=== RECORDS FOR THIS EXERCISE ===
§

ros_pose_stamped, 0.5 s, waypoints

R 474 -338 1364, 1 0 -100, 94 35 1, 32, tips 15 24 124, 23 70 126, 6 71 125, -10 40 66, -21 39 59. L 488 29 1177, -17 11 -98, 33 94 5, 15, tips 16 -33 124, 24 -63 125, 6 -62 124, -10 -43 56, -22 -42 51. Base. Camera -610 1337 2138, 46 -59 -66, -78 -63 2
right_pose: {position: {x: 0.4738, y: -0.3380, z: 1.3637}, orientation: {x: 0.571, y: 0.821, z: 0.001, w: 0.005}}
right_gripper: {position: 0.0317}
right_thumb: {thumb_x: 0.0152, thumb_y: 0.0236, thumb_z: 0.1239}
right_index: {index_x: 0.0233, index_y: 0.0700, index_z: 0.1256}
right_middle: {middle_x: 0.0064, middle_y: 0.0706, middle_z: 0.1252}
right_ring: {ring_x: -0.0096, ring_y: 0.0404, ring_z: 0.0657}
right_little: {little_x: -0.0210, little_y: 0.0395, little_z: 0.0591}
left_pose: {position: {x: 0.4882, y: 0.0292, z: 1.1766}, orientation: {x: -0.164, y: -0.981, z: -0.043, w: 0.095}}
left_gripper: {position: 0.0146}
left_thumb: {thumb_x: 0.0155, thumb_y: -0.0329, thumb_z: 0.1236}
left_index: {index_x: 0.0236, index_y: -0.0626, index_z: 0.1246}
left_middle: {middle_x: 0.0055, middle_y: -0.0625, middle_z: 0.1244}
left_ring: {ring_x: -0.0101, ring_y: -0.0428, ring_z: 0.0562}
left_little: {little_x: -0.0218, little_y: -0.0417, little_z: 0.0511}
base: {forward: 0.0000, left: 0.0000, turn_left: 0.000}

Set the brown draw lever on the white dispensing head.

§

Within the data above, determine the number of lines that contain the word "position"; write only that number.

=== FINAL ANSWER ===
4